Energean exec: Israeli demand for natural gas not peaking anytime soon
“At some point the Israeli market is going to be totally saturated and the gas is going to have to go somewhere else; That's clearly not happening in the next few years.”
What started as a Greek energy company some 20 years ago has gradually developed into one of Israel’s primary natural gas suppliers. Energean is a natural gas manufacturer that supplies the Start-Up Nation with around half of its natural gas, amounting to over 7 billion cubic meters (BCU) of gas per year sold to Israeli consumers.
At present, Israel is the company’s only customer, and Energean likes it that way. “We sell 100% to the Israeli market, so obviously, we're a very significant player,” said Karen Simon, Non-Executive Chair at Energean.
In an interview with The Jerusalem Post, Simon elaborated on the company’s future Israeli operations, the current gas market and the role of natural gas in the eventual transition to clean energy.
Relative to the rest of the global market, Israel seems to be one of the world’s natural gas gold mines, given its many bountiful offshore deposits. How does the current amount of supply match up with market demand?
“There’s a lot of demand: people use a lot of power. Even if you have an electric car, you have to plug that car in to power it, and the electric plants that supply that power are gas fueled. The world continues to see a lot of demand, and Israel is included in that.”
With that said, do you expect the price of natural gas to increase in the near future?
“I personally think that it will. There are all sorts of dynamics that would indicate the continued growth of demand for energy, and gas is a very good source of fuel to provide that. Manufacturing plants — particularly fertilizer plants — home heating… as well, if China starts opening back up because lockdowns have been lifted, economic activity will come up. Everyone expects the demand for energy to continue to be robust.”
Despite its overabundance of gas, it seems like Israeli consumers are more than willing to use as much as possible. Is the Israeli gas market bottomless, or at least large enough to justify Energean’s continued focus?
“I'm not sure what ‘bottomless’ means. It all depends on the actual demand. I think at some point the Israeli market is going to be totally saturated and the gas is going to have to go somewhere else. Right now, we're in the position where that's clearly not happening in the next few years, but that is down the road.”
“Israel is benefiting from this wonderful resource that you are blessed with. Frankly, you're sitting on a great asset. The resource base that you have here has proven to be very attractive, and we haven’t officially decided on it yet but continuing to supply the Israeli market is certainly a very attractive alternative.”
If the company does decide to enter other local markets, are there any barriers that would prevent Energean from exporting its product to other nations in the area?
“One of the barriers of sending gas outside of Israel is you need more pipeline space, which you don't really have right now — and it’s potentially very expensive infrastructure to build. We're the kind of company that, if it's there, we'd be more than happy to use it. But I don't think we’re the players in the market to build it.”
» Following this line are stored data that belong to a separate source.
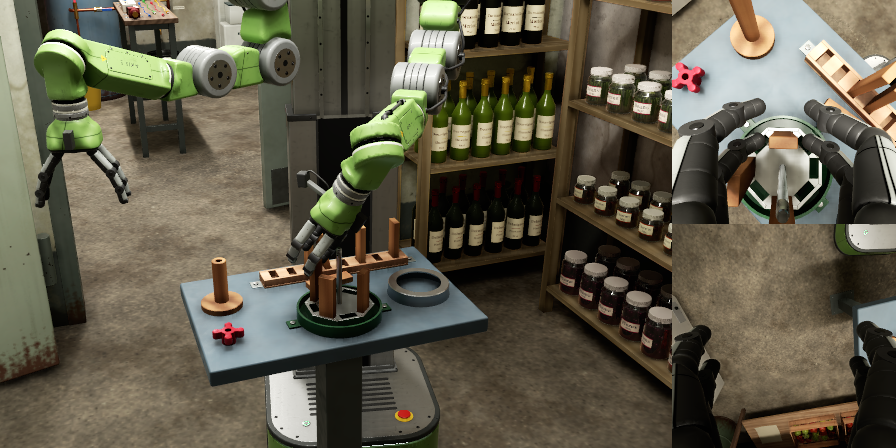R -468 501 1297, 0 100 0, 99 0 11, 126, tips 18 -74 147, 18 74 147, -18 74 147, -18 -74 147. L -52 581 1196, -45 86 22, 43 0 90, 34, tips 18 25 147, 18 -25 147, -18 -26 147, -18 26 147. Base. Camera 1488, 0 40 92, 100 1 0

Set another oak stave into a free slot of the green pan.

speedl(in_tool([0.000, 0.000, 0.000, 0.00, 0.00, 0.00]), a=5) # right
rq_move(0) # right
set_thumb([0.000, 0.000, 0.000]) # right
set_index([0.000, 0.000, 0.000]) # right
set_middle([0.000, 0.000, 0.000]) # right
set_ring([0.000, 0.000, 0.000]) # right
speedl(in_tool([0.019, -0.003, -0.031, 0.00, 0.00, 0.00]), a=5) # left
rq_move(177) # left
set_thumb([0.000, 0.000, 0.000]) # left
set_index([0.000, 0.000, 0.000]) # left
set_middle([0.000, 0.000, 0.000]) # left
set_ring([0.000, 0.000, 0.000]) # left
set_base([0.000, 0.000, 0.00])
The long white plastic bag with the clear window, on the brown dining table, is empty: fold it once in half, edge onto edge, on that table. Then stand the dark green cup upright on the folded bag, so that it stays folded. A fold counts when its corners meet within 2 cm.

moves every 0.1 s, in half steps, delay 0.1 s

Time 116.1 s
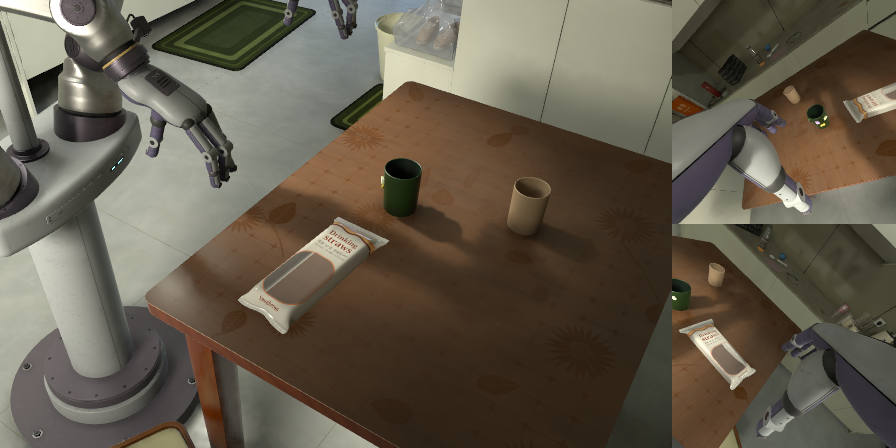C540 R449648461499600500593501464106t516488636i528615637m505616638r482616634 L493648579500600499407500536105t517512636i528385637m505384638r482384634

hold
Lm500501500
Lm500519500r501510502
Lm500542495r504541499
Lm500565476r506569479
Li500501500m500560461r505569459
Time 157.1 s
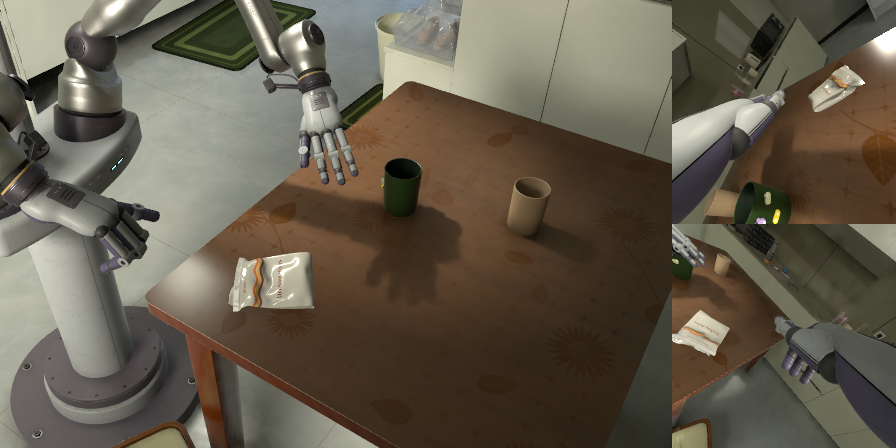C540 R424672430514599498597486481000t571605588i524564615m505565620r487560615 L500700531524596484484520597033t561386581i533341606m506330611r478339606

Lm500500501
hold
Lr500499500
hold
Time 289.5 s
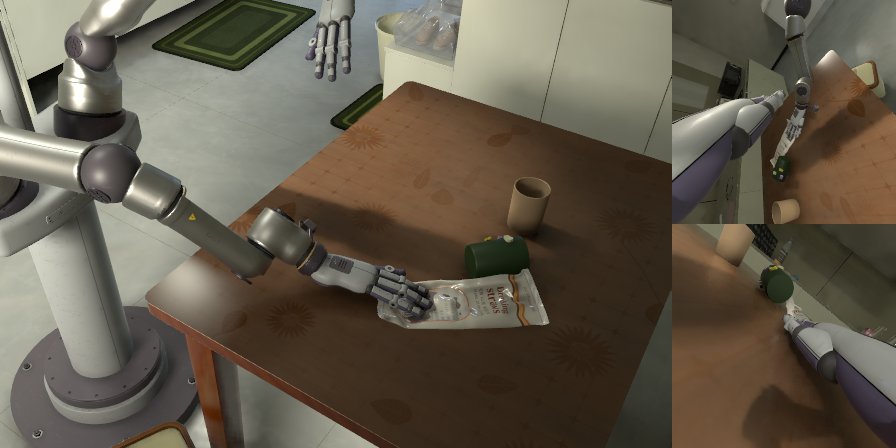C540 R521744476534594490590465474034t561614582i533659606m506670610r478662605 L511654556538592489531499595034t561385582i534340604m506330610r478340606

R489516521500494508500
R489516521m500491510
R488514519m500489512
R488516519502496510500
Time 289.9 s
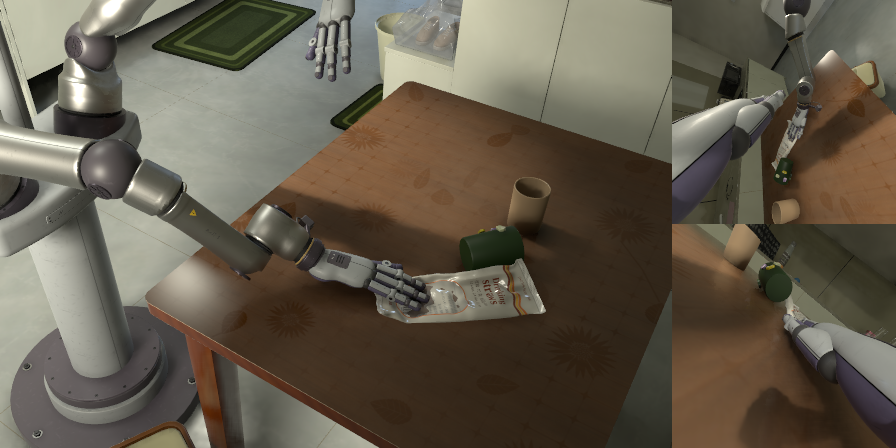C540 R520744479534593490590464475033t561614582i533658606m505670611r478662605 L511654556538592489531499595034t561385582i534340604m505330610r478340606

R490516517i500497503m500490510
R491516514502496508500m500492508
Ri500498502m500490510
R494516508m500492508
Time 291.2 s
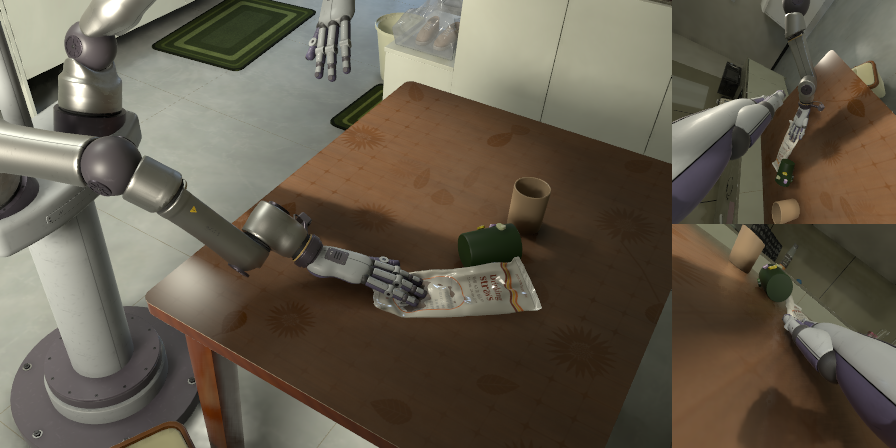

“Israel has been a great market for us, [though] we're more than happy to sell the gas wherever it makes economic sense for us, and right now the export market is not really that available because of infrastructure capacity.”
Energean is somewhat smaller compared to other global energy corporations like Chevron or BP. In a market that relies so heavily on the discovery of new resources just as much as it depends on leveraging those resources, how does Energean stay in the game, when exploration is both speculative and expensive?
“The goal is to mitigate risk as much as possible. Pure exploration can be very speculative, and these [exploration efforts] are big investments. I mean, we spent like $130 million last year on exploration. Each day costs something like half a million dollars, depending on your rig rates, which are very high now.”
“Technology is amazing in the oil and gas industry in terms of what it's capable of doing. What we do is use seismic mapping to try to find certain characteristics in the reservoirs where we have a very high degree of confidence. We map reservoirs under water, so we know where to drill and how to drill in order to de-risk [the operation] as much as possible before we spend that kind of money.”
Has the current popular narrative surrounding climate change and clean energy contributed to the current rising popularity of natural gas over oil?
“Maybe slightly, because the view is that gas is going to be a cleaner burning fuel, but I think it's mainly the fact that there's so much more gas that's been discovered. These resources are very prolific and strategic.”
How does that clean energy narrative impact the natural gas market overall? Could natural gas lose its footing to innovations within the clean energy sector?
“Unless there's some fusion technology or something that all of a sudden is a breakthrough new technology, we don't see it being displaced. We see gas as still being a very strategic fuel source for 10, 20, 30 years.”
“People are waking up to the strategic importance of energy security [in light of climate change], and natural gas plays an important role in that transition. But that transition is not going to happen in a two to three-year time period, it's going to take much longer. So while these alternative technologies are being developed you're still going to have demand for power that's going to have to be met, and I think natural gas is going to play a huge role in that.”